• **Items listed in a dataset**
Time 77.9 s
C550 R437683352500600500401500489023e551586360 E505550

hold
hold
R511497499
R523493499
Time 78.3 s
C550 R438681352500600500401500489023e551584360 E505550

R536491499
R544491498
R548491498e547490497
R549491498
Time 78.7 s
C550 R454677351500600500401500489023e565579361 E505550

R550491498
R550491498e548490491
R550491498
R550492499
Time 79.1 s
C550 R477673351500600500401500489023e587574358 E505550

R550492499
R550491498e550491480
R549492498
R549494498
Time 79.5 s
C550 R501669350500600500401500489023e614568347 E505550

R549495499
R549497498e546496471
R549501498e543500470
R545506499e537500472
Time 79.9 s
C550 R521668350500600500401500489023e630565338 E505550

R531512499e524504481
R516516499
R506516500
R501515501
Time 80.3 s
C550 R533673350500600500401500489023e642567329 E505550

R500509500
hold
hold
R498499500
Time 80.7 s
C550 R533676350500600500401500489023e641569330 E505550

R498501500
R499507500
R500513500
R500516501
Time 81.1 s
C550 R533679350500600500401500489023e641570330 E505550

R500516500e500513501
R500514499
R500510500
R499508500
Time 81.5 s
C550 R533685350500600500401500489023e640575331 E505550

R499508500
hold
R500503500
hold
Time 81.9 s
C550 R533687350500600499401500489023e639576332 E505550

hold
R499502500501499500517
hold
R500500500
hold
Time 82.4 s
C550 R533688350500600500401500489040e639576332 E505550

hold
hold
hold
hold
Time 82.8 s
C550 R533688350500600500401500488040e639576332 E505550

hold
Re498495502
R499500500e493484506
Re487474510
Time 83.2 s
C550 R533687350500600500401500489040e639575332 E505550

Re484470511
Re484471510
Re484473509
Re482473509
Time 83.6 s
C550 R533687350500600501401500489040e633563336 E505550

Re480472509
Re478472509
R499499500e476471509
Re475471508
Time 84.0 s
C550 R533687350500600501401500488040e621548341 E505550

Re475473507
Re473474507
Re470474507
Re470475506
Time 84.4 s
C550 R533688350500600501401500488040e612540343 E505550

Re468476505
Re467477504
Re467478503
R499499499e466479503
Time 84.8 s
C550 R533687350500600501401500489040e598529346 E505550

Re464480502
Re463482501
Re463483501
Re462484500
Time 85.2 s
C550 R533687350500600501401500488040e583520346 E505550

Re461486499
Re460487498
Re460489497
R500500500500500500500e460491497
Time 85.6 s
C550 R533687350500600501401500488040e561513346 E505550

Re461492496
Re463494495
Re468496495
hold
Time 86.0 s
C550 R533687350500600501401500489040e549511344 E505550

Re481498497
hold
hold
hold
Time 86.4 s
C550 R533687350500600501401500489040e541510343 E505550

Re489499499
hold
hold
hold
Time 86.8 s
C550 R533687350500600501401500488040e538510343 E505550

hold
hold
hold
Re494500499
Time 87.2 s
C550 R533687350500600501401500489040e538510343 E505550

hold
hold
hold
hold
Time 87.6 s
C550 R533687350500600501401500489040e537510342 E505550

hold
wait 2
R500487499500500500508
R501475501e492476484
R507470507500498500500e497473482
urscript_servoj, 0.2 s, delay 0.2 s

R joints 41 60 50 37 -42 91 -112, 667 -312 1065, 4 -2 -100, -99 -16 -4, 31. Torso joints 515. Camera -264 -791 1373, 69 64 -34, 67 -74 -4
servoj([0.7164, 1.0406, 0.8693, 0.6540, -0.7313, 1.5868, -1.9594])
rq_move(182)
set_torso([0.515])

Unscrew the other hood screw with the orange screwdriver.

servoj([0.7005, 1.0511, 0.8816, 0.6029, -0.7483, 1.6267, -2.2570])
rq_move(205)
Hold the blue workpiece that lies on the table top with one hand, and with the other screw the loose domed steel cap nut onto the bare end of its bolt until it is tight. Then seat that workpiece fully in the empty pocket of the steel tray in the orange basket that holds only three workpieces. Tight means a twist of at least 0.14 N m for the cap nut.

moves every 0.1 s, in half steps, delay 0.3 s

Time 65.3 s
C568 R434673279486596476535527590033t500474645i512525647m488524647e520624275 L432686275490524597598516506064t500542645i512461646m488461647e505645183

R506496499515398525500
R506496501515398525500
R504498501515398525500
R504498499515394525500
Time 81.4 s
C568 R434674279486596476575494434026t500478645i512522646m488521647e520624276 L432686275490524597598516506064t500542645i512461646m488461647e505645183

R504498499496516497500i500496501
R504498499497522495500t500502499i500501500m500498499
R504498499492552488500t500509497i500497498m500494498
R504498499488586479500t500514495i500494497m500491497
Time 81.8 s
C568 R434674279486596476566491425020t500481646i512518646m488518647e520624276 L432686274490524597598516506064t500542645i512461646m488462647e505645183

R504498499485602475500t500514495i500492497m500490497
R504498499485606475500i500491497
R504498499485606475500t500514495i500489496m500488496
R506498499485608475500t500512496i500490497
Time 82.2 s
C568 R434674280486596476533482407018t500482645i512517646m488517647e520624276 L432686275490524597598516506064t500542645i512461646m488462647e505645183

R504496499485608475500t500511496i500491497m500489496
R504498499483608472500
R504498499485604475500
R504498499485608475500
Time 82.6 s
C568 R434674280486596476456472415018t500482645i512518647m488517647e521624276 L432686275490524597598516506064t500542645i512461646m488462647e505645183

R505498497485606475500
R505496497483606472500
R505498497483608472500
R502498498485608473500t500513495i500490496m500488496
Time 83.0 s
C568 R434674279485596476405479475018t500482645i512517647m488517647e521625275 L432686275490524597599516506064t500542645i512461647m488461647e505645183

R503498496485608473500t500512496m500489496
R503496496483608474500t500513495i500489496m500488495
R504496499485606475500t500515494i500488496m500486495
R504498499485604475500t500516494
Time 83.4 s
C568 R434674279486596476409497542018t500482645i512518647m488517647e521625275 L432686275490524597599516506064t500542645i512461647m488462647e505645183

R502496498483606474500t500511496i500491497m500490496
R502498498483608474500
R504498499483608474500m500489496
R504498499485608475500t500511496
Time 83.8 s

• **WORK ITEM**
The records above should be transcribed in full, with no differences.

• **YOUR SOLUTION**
Time 77.9 s
C550 R437683352500600500401500489023e551586360 E505550

hold
hold
R511497499
R523493499
Time 78.3 s
C550 R438681352500600500401500489023e551584360 E505550

R536491499
R544491498
R548491498e547490497
R549491498
Time 78.7 s
C550 R454677351500600500401500489023e565579361 E505550

R550491498
R550491498e548490491
R550491498
R550492499
Time 79.1 s
C550 R477673351500600500401500489023e587574358 E505550

R550492499
R550491498e550491480
R549492498
R549494498
Time 79.5 s
C550 R501669350500600500401500489023e614568347 E505550

R549495499
R549497498e546496471
R549501498e543500470
R545506499e537500472
Time 79.9 s
C550 R521668350500600500401500489023e630565338 E505550

R531512499e524504481
R516516499
R506516500
R501515501
Time 80.3 s
C550 R533673350500600500401500489023e642567329 E505550

R500509500
hold
hold
R498499500
Time 80.7 s
C550 R533676350500600500401500489023e641569330 E505550

R498501500
R499507500
R500513500
R500516501
Time 81.1 s
C550 R533679350500600500401500489023e641570330 E505550

R500516500e500513501
R500514499
R500510500
R499508500
Time 81.5 s
C550 R533685350500600500401500489023e640575331 E505550

R499508500
hold
R500503500
hold
Time 81.9 s
C550 R533687350500600499401500489023e639576332 E505550

hold
R499502500501499500517
hold
R500500500
hold
Time 82.4 s
C550 R533688350500600500401500489040e639576332 E505550

hold
hold
hold
hold
Time 82.8 s
C550 R533688350500600500401500488040e639576332 E505550

hold
Re498495502
R499500500e493484506
Re487474510
Time 83.2 s
C550 R533687350500600500401500489040e639575332 E505550

Re484470511
Re484471510
Re484473509
Re482473509
Time 83.6 s
C550 R533687350500600501401500489040e633563336 E505550

Re480472509
Re478472509
R499499500e476471509
Re475471508
Time 84.0 s
C550 R533687350500600501401500488040e621548341 E505550

Re475473507
Re473474507
Re470474507
Re470475506
Time 84.4 s
C550 R533688350500600501401500488040e612540343 E505550

Re468476505
Re467477504
Re467478503
R499499499e466479503
Time 84.8 s
C550 R533687350500600501401500489040e598529346 E505550

Re464480502
Re463482501
Re463483501
Re462484500
Time 85.2 s
C550 R533687350500600501401500488040e583520346 E505550

Re461486499
Re460487498
Re460489497
R500500500500500500500e460491497
Time 85.6 s
C550 R533687350500600501401500488040e561513346 E505550

Re461492496
Re463494495
Re468496495
hold
Time 86.0 s
C550 R533687350500600501401500489040e549511344 E505550

Re481498497
hold
hold
hold
Time 86.4 s
C550 R533687350500600501401500489040e541510343 E505550

Re489499499
hold
hold
hold
Time 86.8 s
C550 R533687350500600501401500488040e538510343 E505550

hold
hold
hold
Re494500499
Time 87.2 s
C550 R533687350500600501401500489040e538510343 E505550

hold
hold
hold
hold
Time 87.6 s
C550 R533687350500600501401500489040e537510342 E505550

hold
wait 2
R500487499500500500508
R501475501e492476484
R507470507500498500500e497473482
urscript_servoj, 0.2 s, delay 0.2 s

R joints 41 60 50 37 -42 91 -112, 667 -312 1065, 4 -2 -100, -99 -16 -4, 31. Torso joints 515. Camera -264 -791 1373, 69 64 -34, 67 -74 -4
servoj([0.7164, 1.0406, 0.8693, 0.6540, -0.7313, 1.5868, -1.9594])
rq_move(182)
set_torso([0.515])

Unscrew the other hood screw with the orange screwdriver.

servoj([0.7005, 1.0511, 0.8816, 0.6029, -0.7483, 1.6267, -2.2570])
rq_move(205)
Hold the blue workpiece that lies on the table top with one hand, and with the other screw the loose domed steel cap nut onto the bare end of its bolt until it is tight. Then seat that workpiece fully in the empty pocket of the steel tray in the orange basket that holds only three workpieces. Tight means a twist of at least 0.14 N m for the cap nut.

moves every 0.1 s, in half steps, delay 0.3 s

Time 65.3 s
C568 R434673279486596476535527590033t500474645i512525647m488524647e520624275 L432686275490524597598516506064t500542645i512461646m488461647e505645183

R506496499515398525500
R506496501515398525500
R504498501515398525500
R504498499515394525500
Time 81.4 s
C568 R434674279486596476575494434026t500478645i512522646m488521647e520624276 L432686275490524597598516506064t500542645i512461646m488461647e505645183

R504498499496516497500i500496501
R504498499497522495500t500502499i500501500m500498499
R504498499492552488500t500509497i500497498m500494498
R504498499488586479500t500514495i500494497m500491497
Time 81.8 s
C568 R434674279486596476566491425020t500481646i512518646m488518647e520624276 L432686274490524597598516506064t500542645i512461646m488462647e505645183

R504498499485602475500t500514495i500492497m500490497
R504498499485606475500i500491497
R504498499485606475500t500514495i500489496m500488496
R506498499485608475500t500512496i500490497
Time 82.2 s
C568 R434674280486596476533482407018t500482645i512517646m488517647e520624276 L432686275490524597598516506064t500542645i512461646m488462647e505645183

R504496499485608475500t500511496i500491497m500489496
R504498499483608472500
R504498499485604475500
R504498499485608475500
Time 82.6 s
C568 R434674280486596476456472415018t500482645i512518647m488517647e521624276 L432686275490524597598516506064t500542645i512461646m488462647e505645183

R505498497485606475500
R505496497483606472500
R505498497483608472500
R502498498485608473500t500513495i500490496m500488496
Time 83.0 s
C568 R434674279485596476405479475018t500482645i512517647m488517647e521625275 L432686275490524597599516506064t500542645i512461647m488461647e505645183

R503498496485608473500t500512496m500489496
R503496496483608474500t500513495i500489496m500488495
R504496499485606475500t500515494i500488496m500486495
R504498499485604475500t500516494
Time 83.4 s
C568 R434674279486596476409497542018t500482645i512518647m488517647e521625275 L432686275490524597599516506064t500542645i512461647m488462647e505645183

R502496498483606474500t500511496i500491497m500490496
R502498498483608474500
R504498499483608474500m500489496
R504498499485608475500t500511496
Time 83.8 s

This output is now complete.